The net profit of Changsha Bank in the first three quarters increased by 9.2% compared with the same period last year, and its operating income increased by 8.4% compared with the same period last year. High interest spreads and high-scale growth support interest income by 14.6% compared with the same period last year; fee income increased by 26.6% year-on-year, and other non-interest income was dragged down by the market and base; asset quality indicators were stable, incremental provisions continued to grow rapidly, asset impairment losses increased by 12.4% year-on-year, and stock risk continued to clear. Changsha Bank stock risk continues to clear, operation and management continues to improve, retail, county and other strategies actively promote the positive development of business, positive report performance, continue to be optimistic, core portfolio recommendation, maintain overweight rating.
Support the main points of rating
Income growth remains strong and stock risk continues to clear
The net profit of Changsha Bank in the first three quarters increased by 9.2% compared with the same period last year, which was slightly slower than the medium report, while ROAE13.73%, dropped 16bp compared with the same period last year. The company's operating revenue in the first three quarters increased by 8.4% compared with the same period last year, and the revenue still maintained rapid growth.
Interest income and fee income grew relatively fast: interest income in the first three quarters increased by 14.6% compared with the same period last year. The continued rapid growth in interest income was due to the contribution of relatively rapid growth and the relative advantage of interest spreads. The net interest margin in the first three quarters was 2.34%, a year-on-year decline of 5bp, a relatively small decline. The income from handling fees increased by 26.6% over the same period last year, the growth rate slowed slightly, and the high base continued to grow rapidly. Other non-interest fell 23.6% year-on-year, mainly due to the high base of investment and exchange and the impact of market fluctuations. Incremental provisions continued to grow rapidly, asset impairment losses increased by 12.4% in the first three quarters compared with the same period last year, and stock risks continued to be cleared.
Changsha Bank's quarterly profit and interest income rose 6.4% and 10.6% respectively in the third quarter compared with the same period last year, and the year-on-year growth rate slowed slightly due to the high base in the second quarter.
The growth rate of loans slowed down slightly, while the growth of deposits accelerated.

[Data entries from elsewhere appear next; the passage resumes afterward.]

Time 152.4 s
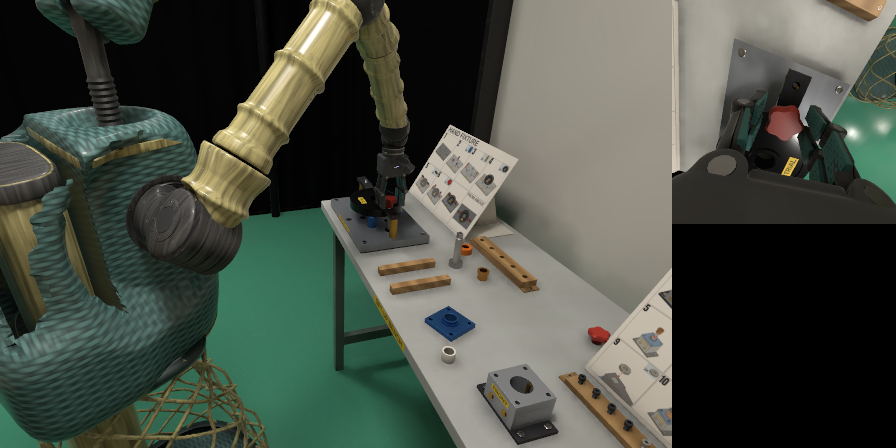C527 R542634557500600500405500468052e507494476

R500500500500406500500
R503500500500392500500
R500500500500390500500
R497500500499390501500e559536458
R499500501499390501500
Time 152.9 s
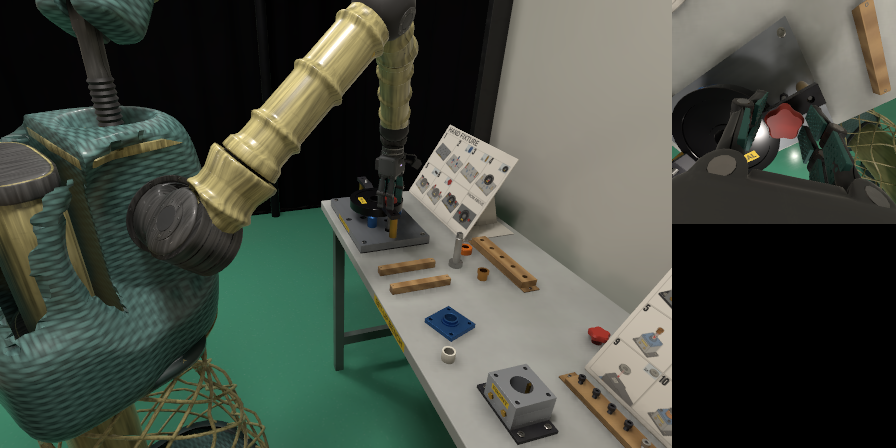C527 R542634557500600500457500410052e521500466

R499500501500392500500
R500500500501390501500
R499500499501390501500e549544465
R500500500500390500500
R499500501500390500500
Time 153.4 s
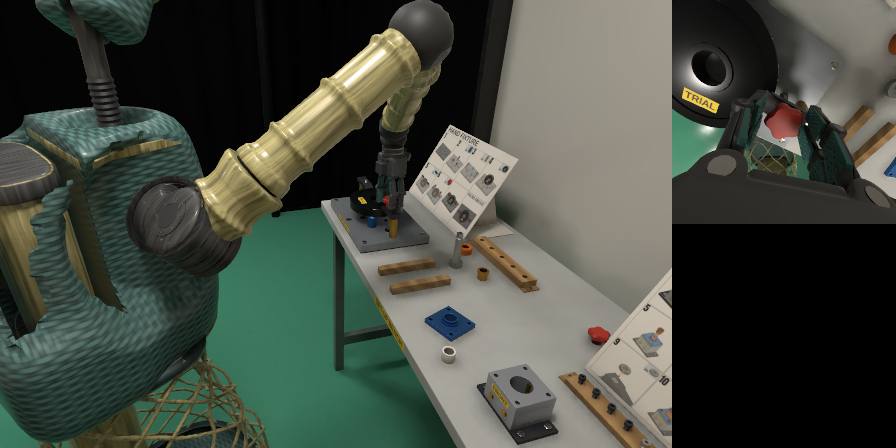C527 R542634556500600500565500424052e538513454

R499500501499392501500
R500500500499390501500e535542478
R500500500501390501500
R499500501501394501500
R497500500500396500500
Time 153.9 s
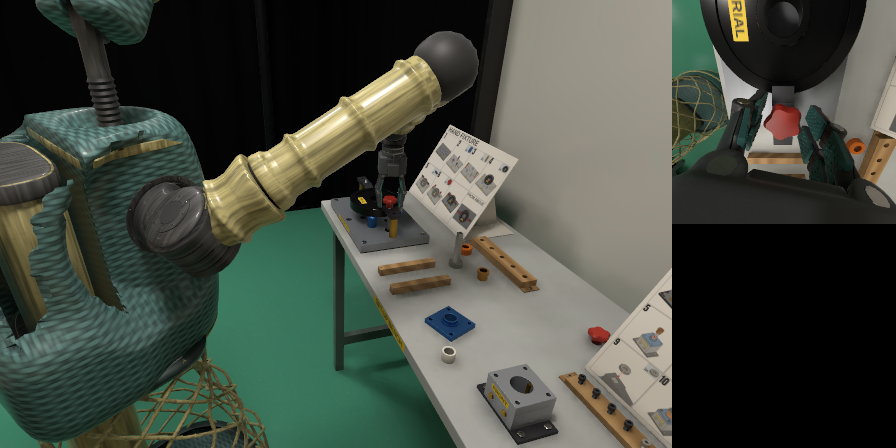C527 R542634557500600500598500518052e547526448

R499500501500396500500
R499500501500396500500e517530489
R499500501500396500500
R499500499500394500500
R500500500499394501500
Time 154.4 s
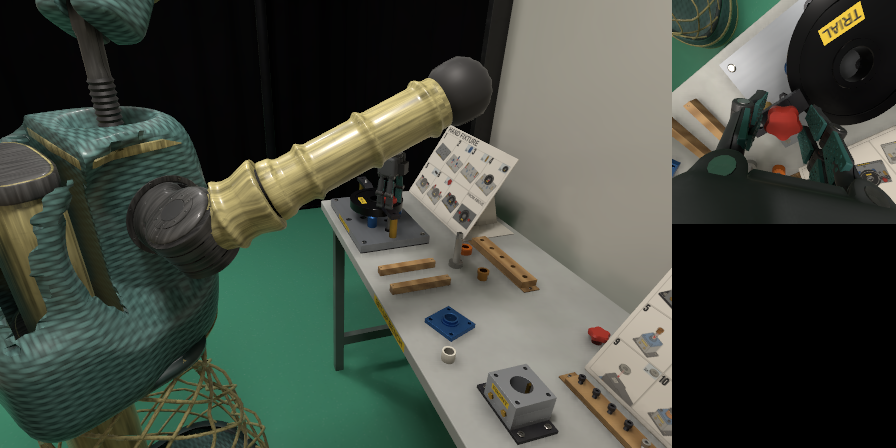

At the end of the third quarter, the total assets of Changsha Bank increased by 15.8% compared with the same period last year, and loans increased by 15.2% over the same period last year, down 3.4 percentage points from the medium term. On the debt side, deposits increased by 16.3% at the end of the third quarter compared with the same period last year, up 1.7 percentage points from the medium term.
The stock risk is continuously exposed and the stock provision is stable.
The non-performing rate of Changsha Bank at the end of the third quarter was 1.16%, unchanged from the previous quarter. The balance of non-performing loans was 5.66 billion yuan, up 130 million yuan from the previous quarter, while focused loans accounted for 1.63%, down 1bp from the previous quarter. It is estimated that the bad generation rate in a single quarter is 1.37%, and the asset impairment loss is 12.4% higher than the same period last year. The generation is still high, the impairment provision is more, and the stock risk continues to be cleared. The provision coverage rate in the third quarter was 311.26%, down 1.75% from the previous quarter, and the loan ratio was 3.61%, a decrease of 1bp from the previous quarter.
Valuation
According to the three-quarter report, we maintain our profit forecast of 2023 EPS to 1.80 PB 2.08 yuan in 2024, and the current share price is 0.48 times that of 0.52max in 2024, maintaining the overweight rating.
Main risks faced by rating
Overseas fluctuations exceeded expectations and economic downturn exceeded expectations.